Sono i fatti più eclatanti di cui si sono occupati i media keniani per giorni, che legano altre decine di uccisioni di donne avvenute invece in maniera desolantemente “tradizionale”: liti in famiglia, drammi della gelosia, aggressioni sessuali finite male, pedofilia o comunque molestie a minori. A cui si aggiunge un’altra dinamica che la società maschilista africana, unita all’endemica povertà, porta a galla: questioni di soldi. E’ da queste ultime che molte violenze domestiche sono generate: il marito accusa la moglie della cattiva gestione dei pochi risparmi, specialmente ad ora di cena quando torna dal lavoro. Guai se, a fronte degli spiccioli utilizzati per comprare medicine per i figli o pagare una retta scolastica, si riduce la porzione di polenta. E’ una delle aggravanti del Kenya: da una parte c’è un paese in via di sviluppo, che guarda all’occidente, naviga su internet e assorbe la cultura massificata, dall’altra l’ex terzo mondo in cui ancora tante abitudini sono radicate e figlie di un’educazione familiare a senso unico, del tribalismo e della legge del più forte. Dalla commistione di questo confusionario periodo di mezzo, viene fuori uno scenario da neorealismo italiano del dopoguerra, unito a certa iconografia da Africa nera.
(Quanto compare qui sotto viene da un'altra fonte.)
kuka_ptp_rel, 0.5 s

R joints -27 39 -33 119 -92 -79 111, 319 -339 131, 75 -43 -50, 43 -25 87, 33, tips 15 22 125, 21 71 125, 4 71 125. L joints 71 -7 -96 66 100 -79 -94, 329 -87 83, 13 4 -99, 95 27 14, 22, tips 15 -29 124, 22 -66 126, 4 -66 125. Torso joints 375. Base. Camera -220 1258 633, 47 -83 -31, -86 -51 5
Oggi più che mai è il momento di costruire una nuova narrativa del ruolo femminile in Kenya, ma non solo per il prepotente e frustrato genere maschile, anche e soprattutto per le nuove generazioni di donne-
Nell’ambito di una importante iniziativa della nostra cooperazione in Kenya per sensibilizzare i keniani e specialmente il ceto medio-basso sulla violenza di genere, la sede di Nairobi dell’AICS ha prodotto e fatto mettere in scena ad una compagnia teatrale degli slum di Nairobi, una piéce teatrale che raccontava ai ragazzi di una scuola di periferia con quale sottocultura e quali malcostumi si possa arrivare a considerare normali gli abusi degli uomini nei confronti delle loro mogli, madri, figlie e sorelle, e in che modo, con l'alibi e a volte la ragionevole rassegnazione di non potere fare altrimenti, le stesse cerchino di approfittarne.
E’ dalla scuola, dal nucleo famigliare, dalle iniziative comunitarie che bisognerebbe partire. Lasciando per una volta da parte la dittatura del soldo, e pensando alla vita, che è amore e condivisione.
Lezione che l’Africa delle guerre, dei soprusi, degli schiavismi e delle colonizzazioni, è sempre comunque riuscita a dispensare. Ed in questo la donna è sempre stata al centro di tutto.